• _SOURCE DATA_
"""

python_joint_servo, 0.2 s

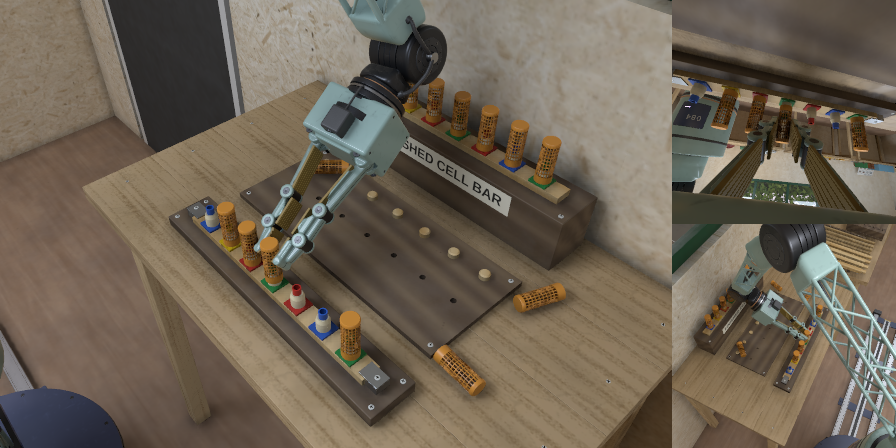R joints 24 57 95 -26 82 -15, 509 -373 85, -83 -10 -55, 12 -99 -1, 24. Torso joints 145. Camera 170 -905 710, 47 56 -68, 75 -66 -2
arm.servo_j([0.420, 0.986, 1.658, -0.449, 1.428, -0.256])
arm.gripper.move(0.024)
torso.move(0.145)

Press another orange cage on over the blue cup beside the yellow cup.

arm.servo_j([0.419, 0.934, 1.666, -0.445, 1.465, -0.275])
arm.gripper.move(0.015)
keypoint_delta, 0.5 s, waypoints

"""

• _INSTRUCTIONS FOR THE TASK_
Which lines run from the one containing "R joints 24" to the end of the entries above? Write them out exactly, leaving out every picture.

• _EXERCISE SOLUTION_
R joints 24 57 95 -26 82 -15, 509 -373 85, -83 -10 -55, 12 -99 -1, 24. Torso joints 145. Camera 170 -905 710, 47 56 -68, 75 -66 -2
arm.servo_j([0.420, 0.986, 1.658, -0.449, 1.428, -0.256])
arm.gripper.move(0.024)
torso.move(0.145)

Press another orange cage on over the blue cup beside the yellow cup.

arm.servo_j([0.419, 0.934, 1.666, -0.445, 1.465, -0.275])
arm.gripper.move(0.015)
keypoint_delta, 0.5 s, waypoints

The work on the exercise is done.